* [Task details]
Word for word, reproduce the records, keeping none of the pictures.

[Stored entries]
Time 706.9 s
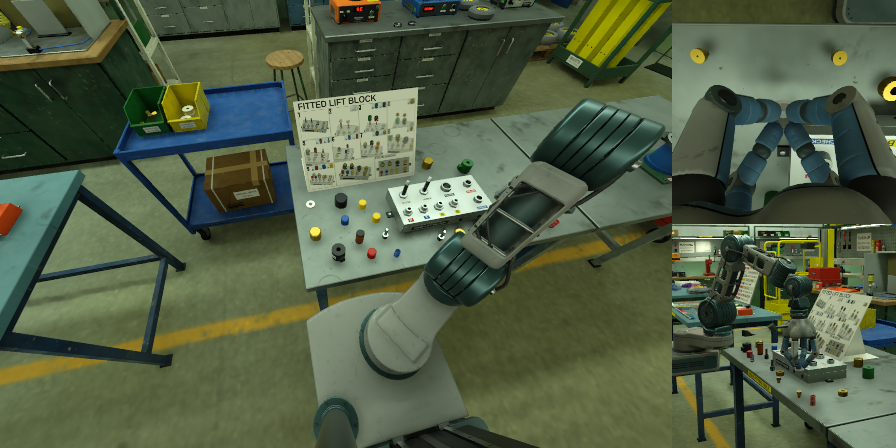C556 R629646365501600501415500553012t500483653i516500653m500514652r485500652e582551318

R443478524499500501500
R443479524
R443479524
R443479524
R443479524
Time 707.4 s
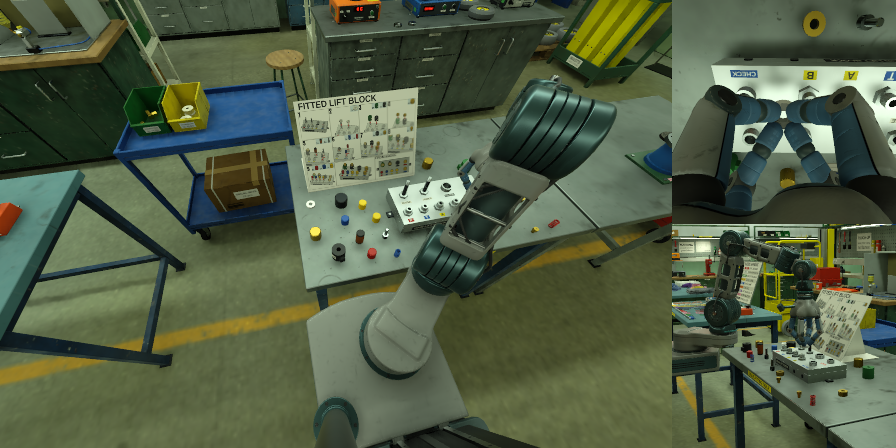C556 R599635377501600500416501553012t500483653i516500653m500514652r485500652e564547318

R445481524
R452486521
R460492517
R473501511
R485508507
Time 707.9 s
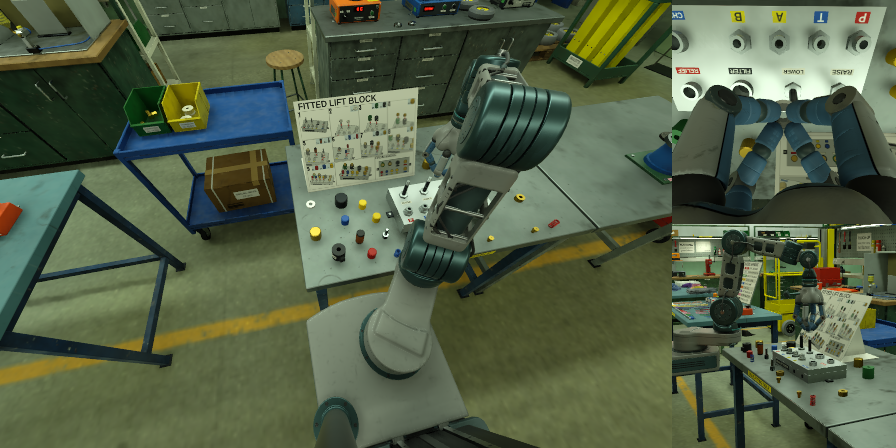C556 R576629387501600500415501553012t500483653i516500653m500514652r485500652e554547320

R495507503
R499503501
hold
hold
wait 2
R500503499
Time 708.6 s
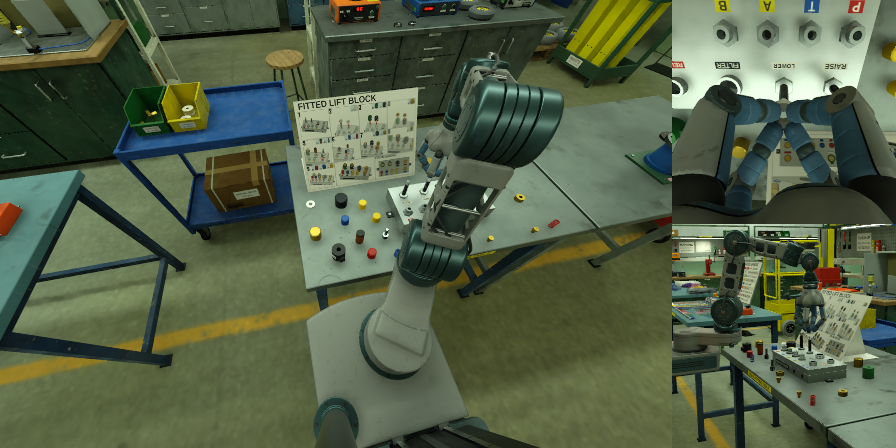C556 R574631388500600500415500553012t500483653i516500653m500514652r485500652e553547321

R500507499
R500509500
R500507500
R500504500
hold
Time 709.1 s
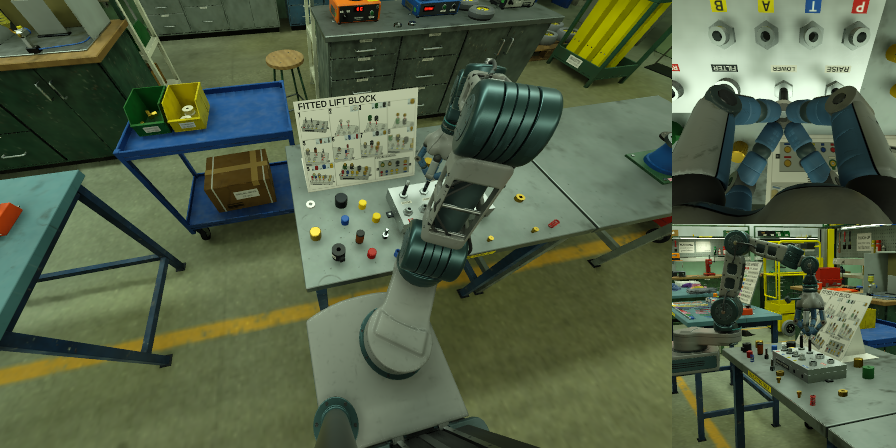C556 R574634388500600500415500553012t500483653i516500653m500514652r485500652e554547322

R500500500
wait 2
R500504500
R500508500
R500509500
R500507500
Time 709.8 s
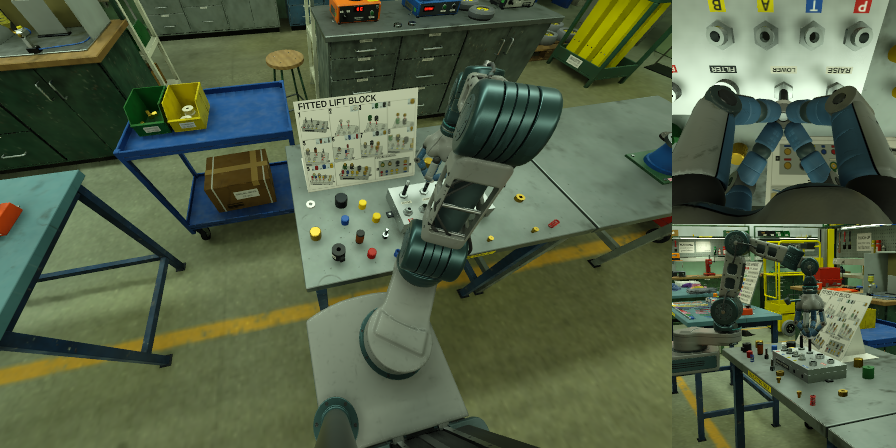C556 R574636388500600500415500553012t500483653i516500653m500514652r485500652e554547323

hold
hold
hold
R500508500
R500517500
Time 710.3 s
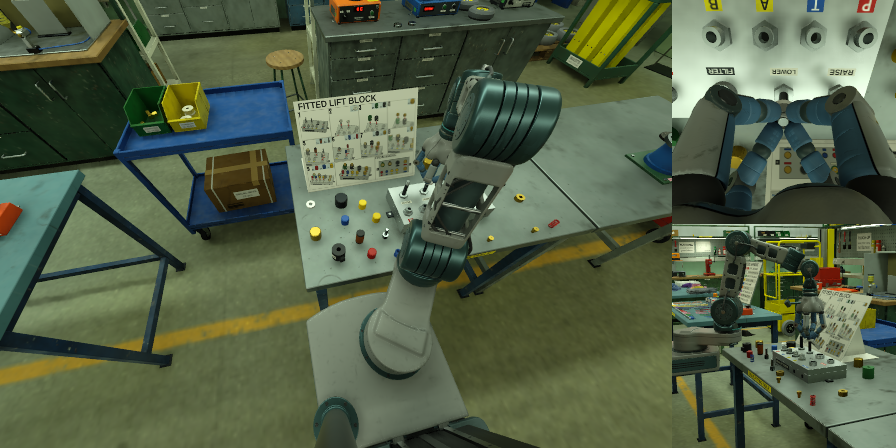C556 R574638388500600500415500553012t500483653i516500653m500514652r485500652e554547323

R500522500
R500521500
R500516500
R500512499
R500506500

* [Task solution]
Time 706.9 s
C556 R629646365501600501415500553012t500483653i516500653m500514652r485500652e582551318

R443478524499500501500
R443479524
R443479524
R443479524
R443479524
Time 707.4 s
C556 R599635377501600500416501553012t500483653i516500653m500514652r485500652e564547318

R445481524
R452486521
R460492517
R473501511
R485508507
Time 707.9 s
C556 R576629387501600500415501553012t500483653i516500653m500514652r485500652e554547320

R495507503
R499503501
hold
hold
wait 2
R500503499
Time 708.6 s
C556 R574631388500600500415500553012t500483653i516500653m500514652r485500652e553547321

R500507499
R500509500
R500507500
R500504500
hold
Time 709.1 s
C556 R574634388500600500415500553012t500483653i516500653m500514652r485500652e554547322

R500500500
wait 2
R500504500
R500508500
R500509500
R500507500
Time 709.8 s
C556 R574636388500600500415500553012t500483653i516500653m500514652r485500652e554547323

hold
hold
hold
R500508500
R500517500
Time 710.3 s
C556 R574638388500600500415500553012t500483653i516500653m500514652r485500652e554547323

R500522500
R500521500
R500516500
R500512499
R500506500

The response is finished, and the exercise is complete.